MMCNEWS.ID | Awal tahun 2026 menjadi momentum “cuci gudang” sekaligus penguatan birokrasi di lingkup Pemkab Jombang. Pada Kamis (15/1) sore, bertempat di Pendopo Kabupaten, Bupati Jombang Warsubi resmi melantik 84 pejabat manajerial baru.
Langkah berani ini diambil bukan sekadar rutinitas, melainkan sinyal kuat bahwa Jombang sedang tancap gas mengejar target pembangunan.
Bukan Sekadar Rotasi, Ini “Peringatan” Bagi ASN.
Dalam sambutannya yang tegas, Bupati Warsubi menegaskan bahwa era “nyaman di satu posisi” sudah berakhir.

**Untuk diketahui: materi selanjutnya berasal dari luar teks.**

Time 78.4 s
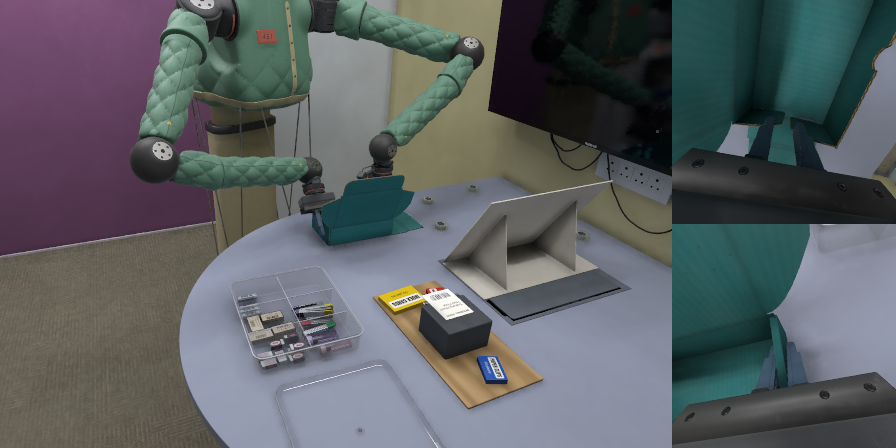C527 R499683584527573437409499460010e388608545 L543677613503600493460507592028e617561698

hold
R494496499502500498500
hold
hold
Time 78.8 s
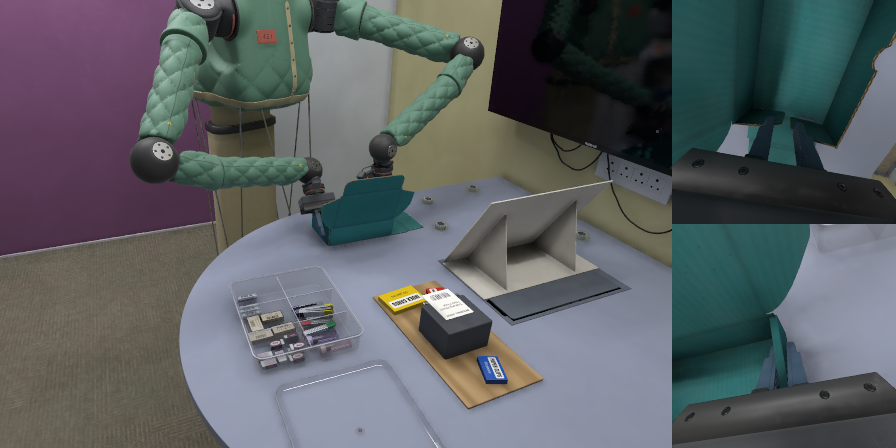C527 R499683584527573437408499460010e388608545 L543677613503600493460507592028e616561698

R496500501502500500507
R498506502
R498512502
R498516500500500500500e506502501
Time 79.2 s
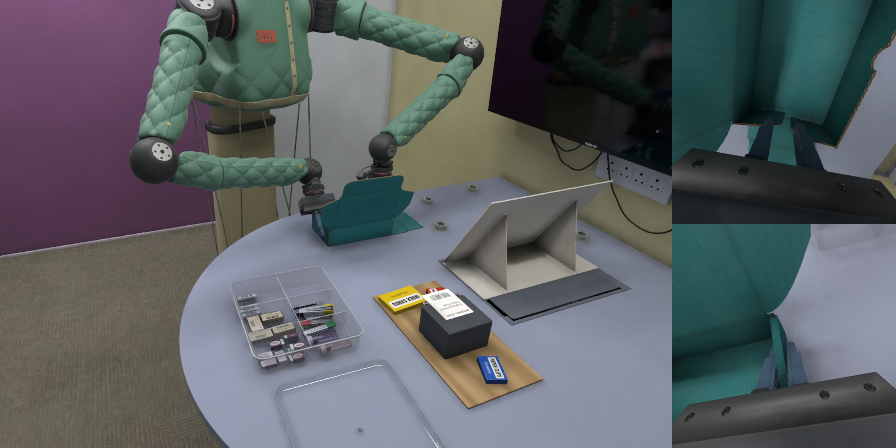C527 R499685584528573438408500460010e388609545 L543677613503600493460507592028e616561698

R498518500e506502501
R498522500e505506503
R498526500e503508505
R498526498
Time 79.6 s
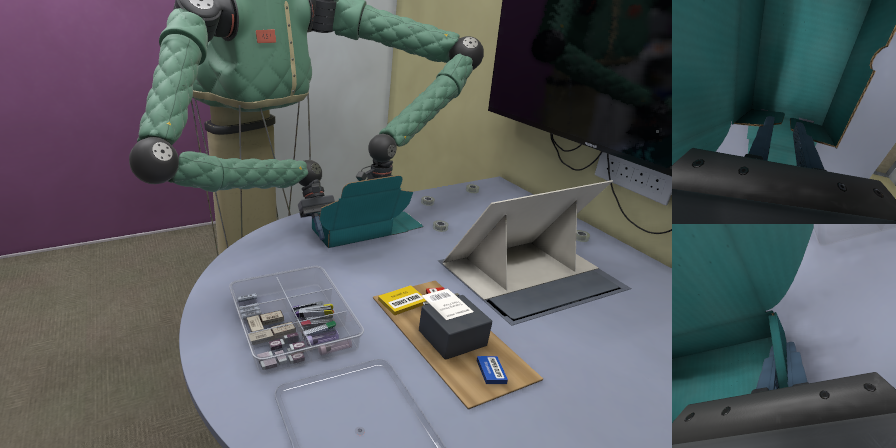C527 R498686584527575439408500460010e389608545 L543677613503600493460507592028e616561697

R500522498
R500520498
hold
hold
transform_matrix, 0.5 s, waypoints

Ia menginginkan adanya penyegaran organisasi untuk memutus rantai stagnansi birokrasi.
“Kami butuh inovasi, bukan sekadar rutinitas. Penempatan ini murni berdasarkan kualifikasi, kompetensi, dan integritas. Tidak ada ruang untuk praktik non-profesional!” tegas Warsubi.

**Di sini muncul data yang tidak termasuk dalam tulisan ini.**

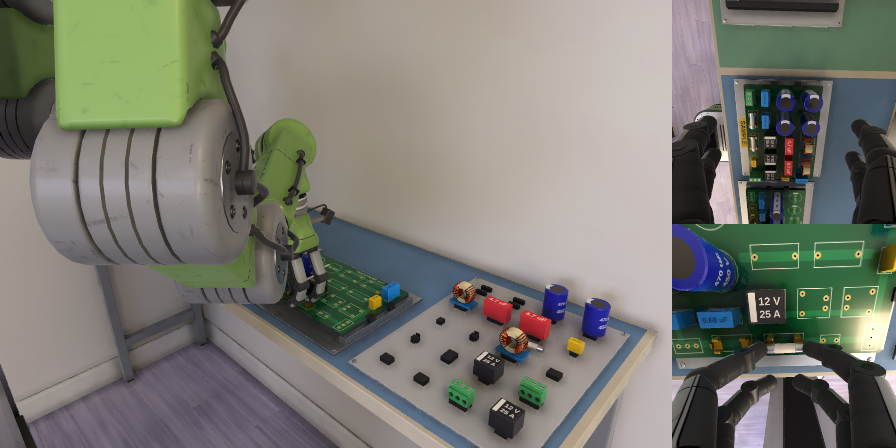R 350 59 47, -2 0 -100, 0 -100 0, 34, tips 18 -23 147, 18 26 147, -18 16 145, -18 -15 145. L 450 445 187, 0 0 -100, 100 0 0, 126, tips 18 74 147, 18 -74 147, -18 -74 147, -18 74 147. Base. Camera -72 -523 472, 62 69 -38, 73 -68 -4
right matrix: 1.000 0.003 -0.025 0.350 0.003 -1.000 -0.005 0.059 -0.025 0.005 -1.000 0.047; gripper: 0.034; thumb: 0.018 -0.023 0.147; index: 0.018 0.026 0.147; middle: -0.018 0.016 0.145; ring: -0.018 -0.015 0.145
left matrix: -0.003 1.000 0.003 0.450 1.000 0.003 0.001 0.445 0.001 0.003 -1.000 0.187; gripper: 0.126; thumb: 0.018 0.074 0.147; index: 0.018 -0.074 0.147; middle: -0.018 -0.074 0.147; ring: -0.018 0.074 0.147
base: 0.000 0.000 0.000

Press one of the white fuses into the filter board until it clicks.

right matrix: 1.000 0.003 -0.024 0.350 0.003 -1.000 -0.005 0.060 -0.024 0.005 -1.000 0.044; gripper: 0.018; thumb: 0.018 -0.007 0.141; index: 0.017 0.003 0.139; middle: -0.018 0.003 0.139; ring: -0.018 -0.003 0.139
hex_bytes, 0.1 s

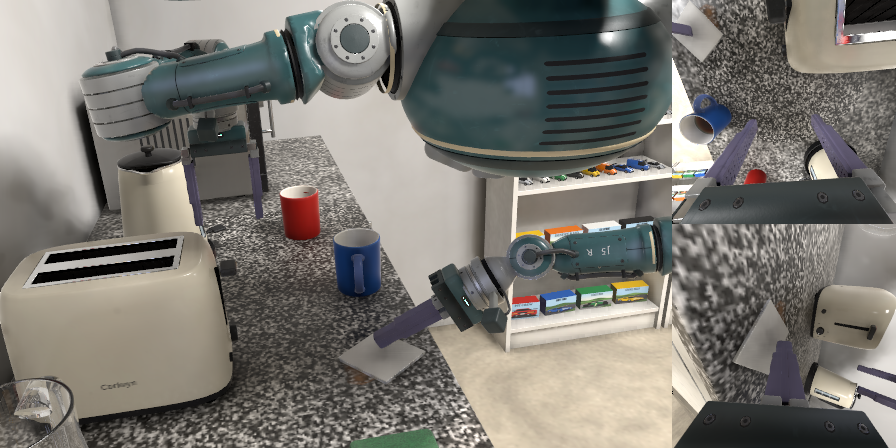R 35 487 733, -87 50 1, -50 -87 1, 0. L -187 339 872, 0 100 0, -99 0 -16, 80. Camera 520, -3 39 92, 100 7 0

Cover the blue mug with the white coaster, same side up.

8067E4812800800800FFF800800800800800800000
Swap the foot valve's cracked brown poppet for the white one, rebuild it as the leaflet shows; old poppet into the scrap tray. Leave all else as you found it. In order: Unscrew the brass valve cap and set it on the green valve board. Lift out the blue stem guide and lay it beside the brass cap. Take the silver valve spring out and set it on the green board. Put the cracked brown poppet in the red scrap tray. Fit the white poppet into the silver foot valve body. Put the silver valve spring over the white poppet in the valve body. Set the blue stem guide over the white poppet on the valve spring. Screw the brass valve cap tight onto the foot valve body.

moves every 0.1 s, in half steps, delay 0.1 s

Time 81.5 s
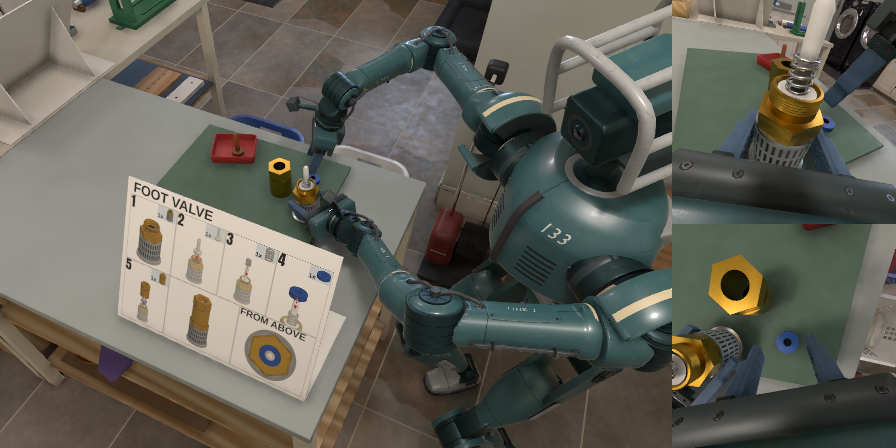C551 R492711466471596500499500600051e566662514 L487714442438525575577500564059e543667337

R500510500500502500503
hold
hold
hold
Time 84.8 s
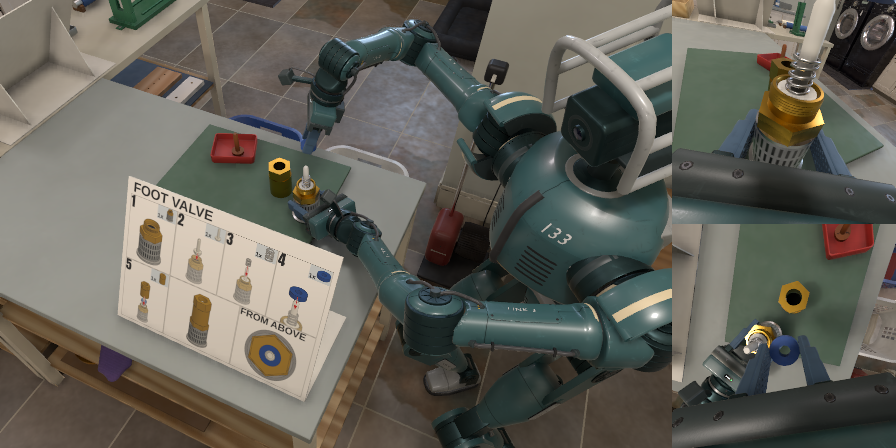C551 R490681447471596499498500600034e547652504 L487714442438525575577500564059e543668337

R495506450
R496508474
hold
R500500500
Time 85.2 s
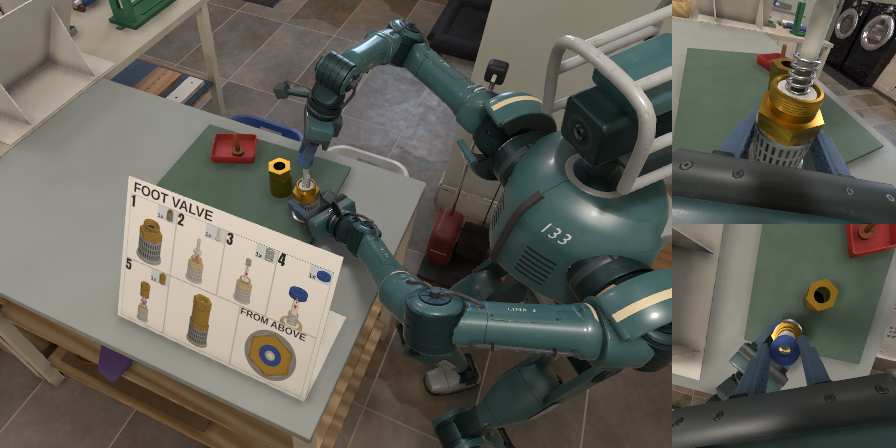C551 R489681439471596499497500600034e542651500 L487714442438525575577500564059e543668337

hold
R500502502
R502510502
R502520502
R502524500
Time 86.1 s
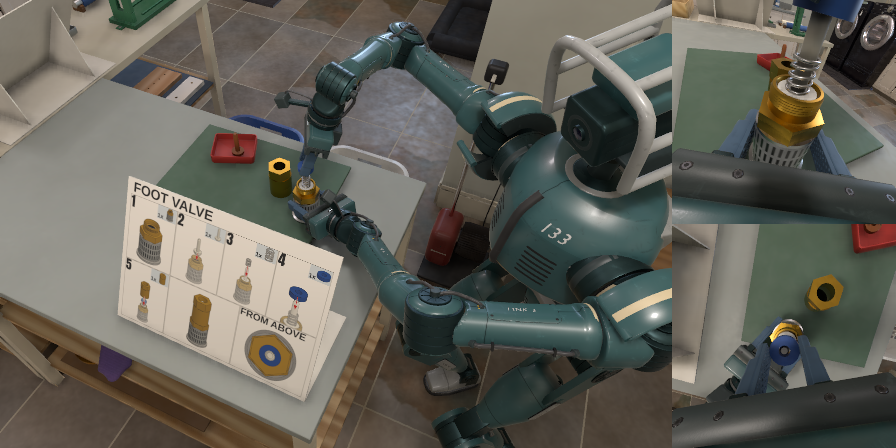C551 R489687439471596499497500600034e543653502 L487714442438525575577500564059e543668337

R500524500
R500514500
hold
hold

Pejabat yang Dilantik, Total 84 wajah baru dan posisi strategis kini telah terisi, dengan rincian sebagai berikut.
2 Pejabat Pimpinan Tinggi Pratama (Eselon II), dan 28 Pejabat Administrator 54 Pejabat Pengawas, 3 Mandat Utama Bupati untuk “Jombang Maju”
Bupati Warsubi menitipkan tiga pesan kunci yang harus segera dieksekusi oleh para pejabat baru.
(1) Pelayanan Tanpa Ribet: Cepat, mudah, transparan, dan wajib berorientasi pada kepentingan rakyat. (2) Super Team, Bukan Super Man: Memperkuat kolaborasi lintas sektor untuk melahirkan inovasi baru. (3) Pemimpin Adalah Teladan: Pejabat harus menjadi contoh dalam disiplin dan etika kerja.
Bupati juga memberikan peringatan keras. Jabatan baru ini bukanlah “kursi empuk” yang permanen. Pemkab Jombang akan melakukan evaluasi berkala yang terukur.
“Bagi yang berprestasi, apresiasi menanti. Namun, bagi yang tidak menunjukkan kinerja dan integritas, kami tidak segan mengambil tindakan tegas sesuai aturan,” pungkas Bupati.
Langkah strategis ini diharapkan menjadi batu loncatan besar demi mewujudkan visi besar. “Mewujudkan Jombang Maju dan Sejahtera untuk Semua”.